Wednesday, December 10, 2008

final project: "Cultural Carcasses"

I have always been drawn to discarded or abandoned objects of human creation; decaying country convenient stores, forsaken roadside furniture, crumbling foundations of senescent homes, even vintage soda or beer cans rusting away in a shallow roadside drainage ditch. Within these images of our "cultural carcasses" there is a strong sense of history and antiquity and an incredibly evocative visual metaphor for our own mortality. We, and our creations and endeavors, exist in a very limited temporal scope, one in which oblivion will eventually claim all that we know. Our experiences, achievements, and properties will eventually be cast aside, overlooked, and ultimately forgotten.

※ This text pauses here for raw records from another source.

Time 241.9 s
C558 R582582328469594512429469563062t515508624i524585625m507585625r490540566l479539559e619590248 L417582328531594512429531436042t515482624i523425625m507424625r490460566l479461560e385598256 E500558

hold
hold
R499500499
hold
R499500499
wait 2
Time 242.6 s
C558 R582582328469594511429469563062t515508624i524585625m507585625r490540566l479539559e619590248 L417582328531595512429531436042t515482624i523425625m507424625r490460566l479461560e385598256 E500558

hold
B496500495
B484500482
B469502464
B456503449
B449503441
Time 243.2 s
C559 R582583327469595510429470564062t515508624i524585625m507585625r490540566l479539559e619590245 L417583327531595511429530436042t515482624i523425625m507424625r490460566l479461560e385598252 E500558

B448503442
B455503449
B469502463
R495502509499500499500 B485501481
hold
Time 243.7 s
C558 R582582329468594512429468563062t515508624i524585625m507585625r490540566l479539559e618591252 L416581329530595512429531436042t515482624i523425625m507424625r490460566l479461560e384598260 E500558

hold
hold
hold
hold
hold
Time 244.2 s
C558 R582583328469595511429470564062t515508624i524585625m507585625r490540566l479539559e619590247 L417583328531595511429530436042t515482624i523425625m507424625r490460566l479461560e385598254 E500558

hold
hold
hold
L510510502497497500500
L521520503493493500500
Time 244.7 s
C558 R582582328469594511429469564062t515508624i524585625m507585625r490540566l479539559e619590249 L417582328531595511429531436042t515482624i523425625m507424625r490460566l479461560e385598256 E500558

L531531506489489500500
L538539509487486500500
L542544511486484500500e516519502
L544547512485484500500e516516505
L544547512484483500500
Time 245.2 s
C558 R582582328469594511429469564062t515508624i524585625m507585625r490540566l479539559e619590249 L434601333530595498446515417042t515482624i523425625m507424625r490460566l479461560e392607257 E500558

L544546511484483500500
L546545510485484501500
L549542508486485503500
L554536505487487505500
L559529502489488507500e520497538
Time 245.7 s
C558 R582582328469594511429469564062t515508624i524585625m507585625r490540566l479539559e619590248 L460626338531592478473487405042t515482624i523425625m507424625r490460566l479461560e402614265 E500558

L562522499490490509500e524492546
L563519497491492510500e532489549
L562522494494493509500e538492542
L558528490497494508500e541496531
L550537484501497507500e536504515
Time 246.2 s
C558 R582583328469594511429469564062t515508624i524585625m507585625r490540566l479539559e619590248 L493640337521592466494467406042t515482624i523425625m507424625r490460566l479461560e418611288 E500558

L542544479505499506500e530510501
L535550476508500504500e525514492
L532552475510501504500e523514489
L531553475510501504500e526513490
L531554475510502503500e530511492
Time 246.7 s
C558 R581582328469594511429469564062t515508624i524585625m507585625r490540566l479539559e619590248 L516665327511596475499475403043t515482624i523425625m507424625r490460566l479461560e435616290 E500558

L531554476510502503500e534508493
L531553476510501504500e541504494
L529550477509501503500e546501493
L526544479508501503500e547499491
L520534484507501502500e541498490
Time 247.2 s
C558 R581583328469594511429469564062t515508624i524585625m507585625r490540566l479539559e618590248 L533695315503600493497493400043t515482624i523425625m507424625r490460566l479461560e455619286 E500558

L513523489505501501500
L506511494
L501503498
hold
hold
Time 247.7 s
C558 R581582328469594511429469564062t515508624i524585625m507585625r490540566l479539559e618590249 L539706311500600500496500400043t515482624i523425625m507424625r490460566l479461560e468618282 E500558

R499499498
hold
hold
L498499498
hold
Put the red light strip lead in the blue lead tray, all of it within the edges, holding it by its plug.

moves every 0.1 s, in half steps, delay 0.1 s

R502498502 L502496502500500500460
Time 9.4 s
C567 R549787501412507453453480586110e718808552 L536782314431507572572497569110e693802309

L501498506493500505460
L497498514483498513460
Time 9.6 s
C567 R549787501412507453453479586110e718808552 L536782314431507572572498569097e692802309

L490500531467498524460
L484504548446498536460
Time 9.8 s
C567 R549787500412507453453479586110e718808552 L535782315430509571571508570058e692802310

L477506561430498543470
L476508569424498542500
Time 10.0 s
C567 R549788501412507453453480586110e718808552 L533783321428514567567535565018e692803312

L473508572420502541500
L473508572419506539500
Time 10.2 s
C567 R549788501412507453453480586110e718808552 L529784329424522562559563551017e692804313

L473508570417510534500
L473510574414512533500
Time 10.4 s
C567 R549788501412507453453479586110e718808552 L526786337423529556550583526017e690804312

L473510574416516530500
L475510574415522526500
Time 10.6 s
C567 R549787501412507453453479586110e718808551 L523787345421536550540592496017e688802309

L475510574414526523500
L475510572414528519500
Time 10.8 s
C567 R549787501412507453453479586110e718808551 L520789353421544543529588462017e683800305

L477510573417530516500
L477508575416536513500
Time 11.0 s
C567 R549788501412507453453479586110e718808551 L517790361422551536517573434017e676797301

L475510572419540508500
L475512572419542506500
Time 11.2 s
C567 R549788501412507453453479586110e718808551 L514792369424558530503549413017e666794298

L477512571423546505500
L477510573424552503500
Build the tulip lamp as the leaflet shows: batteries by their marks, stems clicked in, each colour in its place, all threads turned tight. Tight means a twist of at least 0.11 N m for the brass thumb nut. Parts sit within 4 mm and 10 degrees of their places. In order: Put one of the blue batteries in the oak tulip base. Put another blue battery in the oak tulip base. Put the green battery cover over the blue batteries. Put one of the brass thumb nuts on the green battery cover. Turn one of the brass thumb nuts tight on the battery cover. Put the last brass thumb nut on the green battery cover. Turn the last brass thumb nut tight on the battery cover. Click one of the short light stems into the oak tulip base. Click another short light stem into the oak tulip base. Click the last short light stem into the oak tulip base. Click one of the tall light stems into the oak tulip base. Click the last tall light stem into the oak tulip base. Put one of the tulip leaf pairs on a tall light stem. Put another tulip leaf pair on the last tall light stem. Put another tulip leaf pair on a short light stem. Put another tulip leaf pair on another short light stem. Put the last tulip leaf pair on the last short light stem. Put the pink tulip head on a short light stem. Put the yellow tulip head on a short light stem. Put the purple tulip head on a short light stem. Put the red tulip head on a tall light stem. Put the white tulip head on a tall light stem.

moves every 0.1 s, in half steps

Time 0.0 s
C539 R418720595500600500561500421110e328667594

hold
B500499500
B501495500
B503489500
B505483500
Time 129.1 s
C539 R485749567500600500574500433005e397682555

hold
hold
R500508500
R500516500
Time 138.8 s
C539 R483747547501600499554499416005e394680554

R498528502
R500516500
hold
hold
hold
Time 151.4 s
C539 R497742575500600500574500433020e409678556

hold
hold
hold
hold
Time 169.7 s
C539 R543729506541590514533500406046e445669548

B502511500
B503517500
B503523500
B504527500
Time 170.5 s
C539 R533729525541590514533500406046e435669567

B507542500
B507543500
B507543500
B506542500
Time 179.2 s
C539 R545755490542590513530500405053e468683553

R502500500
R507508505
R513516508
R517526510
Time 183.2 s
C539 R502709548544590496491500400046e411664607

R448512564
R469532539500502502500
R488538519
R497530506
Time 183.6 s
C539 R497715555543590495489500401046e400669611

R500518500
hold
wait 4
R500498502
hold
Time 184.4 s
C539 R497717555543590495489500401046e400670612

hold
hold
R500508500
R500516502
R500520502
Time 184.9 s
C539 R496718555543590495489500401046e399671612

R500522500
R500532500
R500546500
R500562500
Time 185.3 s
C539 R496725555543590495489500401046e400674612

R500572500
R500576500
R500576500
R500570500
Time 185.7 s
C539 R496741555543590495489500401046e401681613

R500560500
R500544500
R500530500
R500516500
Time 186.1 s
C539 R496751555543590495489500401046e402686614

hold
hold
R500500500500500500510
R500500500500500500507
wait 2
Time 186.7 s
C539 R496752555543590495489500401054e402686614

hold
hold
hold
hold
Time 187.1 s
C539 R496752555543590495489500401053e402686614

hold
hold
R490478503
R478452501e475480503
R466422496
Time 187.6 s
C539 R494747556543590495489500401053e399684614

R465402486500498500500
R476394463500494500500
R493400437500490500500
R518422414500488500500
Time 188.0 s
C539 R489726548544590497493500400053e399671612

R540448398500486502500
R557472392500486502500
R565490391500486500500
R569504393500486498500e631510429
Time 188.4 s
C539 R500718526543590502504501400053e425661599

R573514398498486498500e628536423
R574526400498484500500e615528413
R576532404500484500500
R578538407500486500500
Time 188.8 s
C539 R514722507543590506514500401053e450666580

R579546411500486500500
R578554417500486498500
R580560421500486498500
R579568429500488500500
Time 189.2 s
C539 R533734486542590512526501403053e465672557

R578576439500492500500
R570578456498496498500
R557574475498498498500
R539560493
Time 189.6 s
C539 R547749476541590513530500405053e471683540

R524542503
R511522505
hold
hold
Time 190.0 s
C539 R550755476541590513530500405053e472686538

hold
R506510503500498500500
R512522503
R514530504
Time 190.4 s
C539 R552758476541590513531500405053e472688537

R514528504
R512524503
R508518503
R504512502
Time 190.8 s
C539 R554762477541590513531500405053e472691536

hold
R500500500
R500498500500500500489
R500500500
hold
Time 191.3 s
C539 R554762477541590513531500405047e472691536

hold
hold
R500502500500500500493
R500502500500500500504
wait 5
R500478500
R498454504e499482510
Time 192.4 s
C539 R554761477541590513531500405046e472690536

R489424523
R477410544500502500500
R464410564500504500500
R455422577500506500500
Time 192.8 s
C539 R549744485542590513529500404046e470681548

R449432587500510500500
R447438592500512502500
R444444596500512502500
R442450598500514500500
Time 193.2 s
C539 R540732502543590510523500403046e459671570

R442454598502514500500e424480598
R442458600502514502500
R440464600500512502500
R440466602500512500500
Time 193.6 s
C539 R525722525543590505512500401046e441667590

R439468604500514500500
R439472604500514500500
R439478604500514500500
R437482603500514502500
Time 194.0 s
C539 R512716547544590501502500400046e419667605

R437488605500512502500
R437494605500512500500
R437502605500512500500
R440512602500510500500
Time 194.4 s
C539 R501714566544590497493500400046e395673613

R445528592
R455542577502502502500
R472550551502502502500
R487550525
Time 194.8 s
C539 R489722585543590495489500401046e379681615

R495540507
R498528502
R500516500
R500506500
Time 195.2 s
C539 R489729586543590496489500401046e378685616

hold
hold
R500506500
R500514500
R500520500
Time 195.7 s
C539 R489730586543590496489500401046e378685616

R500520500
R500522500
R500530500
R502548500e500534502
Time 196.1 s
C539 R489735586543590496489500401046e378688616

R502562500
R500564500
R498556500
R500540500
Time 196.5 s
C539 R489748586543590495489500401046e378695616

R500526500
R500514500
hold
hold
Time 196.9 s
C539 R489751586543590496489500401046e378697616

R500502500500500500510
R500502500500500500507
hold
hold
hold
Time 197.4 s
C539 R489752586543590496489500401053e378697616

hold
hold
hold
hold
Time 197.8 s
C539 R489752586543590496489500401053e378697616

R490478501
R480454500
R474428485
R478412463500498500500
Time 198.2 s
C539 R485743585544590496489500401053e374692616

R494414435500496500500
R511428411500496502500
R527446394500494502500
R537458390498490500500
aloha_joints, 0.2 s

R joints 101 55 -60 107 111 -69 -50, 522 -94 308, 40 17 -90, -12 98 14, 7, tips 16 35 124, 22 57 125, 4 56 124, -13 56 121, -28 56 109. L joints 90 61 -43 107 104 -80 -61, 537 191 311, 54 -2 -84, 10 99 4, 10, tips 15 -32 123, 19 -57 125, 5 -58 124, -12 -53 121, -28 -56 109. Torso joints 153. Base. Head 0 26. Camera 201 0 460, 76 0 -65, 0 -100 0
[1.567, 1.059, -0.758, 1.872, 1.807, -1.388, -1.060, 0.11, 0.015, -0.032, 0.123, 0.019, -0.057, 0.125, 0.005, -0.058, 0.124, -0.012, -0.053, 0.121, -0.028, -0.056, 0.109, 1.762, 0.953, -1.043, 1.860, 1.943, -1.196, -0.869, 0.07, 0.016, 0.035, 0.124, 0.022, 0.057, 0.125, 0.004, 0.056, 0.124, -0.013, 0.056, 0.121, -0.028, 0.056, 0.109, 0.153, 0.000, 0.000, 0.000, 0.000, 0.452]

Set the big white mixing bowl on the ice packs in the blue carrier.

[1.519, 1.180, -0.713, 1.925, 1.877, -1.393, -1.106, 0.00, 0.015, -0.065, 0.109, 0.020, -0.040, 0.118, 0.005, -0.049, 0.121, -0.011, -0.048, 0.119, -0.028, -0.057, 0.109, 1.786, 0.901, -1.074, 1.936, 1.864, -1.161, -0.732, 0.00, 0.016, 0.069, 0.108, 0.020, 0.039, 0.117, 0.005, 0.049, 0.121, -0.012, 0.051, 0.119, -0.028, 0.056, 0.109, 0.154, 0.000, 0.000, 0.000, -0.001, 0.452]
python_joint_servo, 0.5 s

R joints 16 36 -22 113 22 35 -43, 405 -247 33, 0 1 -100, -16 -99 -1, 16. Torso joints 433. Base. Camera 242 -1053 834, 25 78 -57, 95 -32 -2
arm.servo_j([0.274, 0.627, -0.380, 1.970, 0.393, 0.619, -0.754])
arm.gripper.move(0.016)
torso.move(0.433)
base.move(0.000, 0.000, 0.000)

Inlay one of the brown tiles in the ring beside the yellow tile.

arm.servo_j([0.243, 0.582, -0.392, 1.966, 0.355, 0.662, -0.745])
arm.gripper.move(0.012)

While this may seem a bleak and desolate perspective of existence, to me these scenes invoke the opposite emotion. There is something comforting about the knowledge of my own impermanence, a sort of liberation through ephemerality. While i am struck with wonder about the lives these objects or places have lived (who owned them, when and where they were used, where they have been, etc.) i am simultaneously forced to be grateful for the present and reminded that the earth will undoubtedly continue without me.

The images in this series are intended to induce a sense of this ineludible fate. The subject matter is not only deteriorating, but nature is reclaiming it. It is my hope that through this series the viewer will experience a similar sense of suspended self-importance and a connection with the continuity of existence. In time, all we know will fall and from the remnants new life will flourish.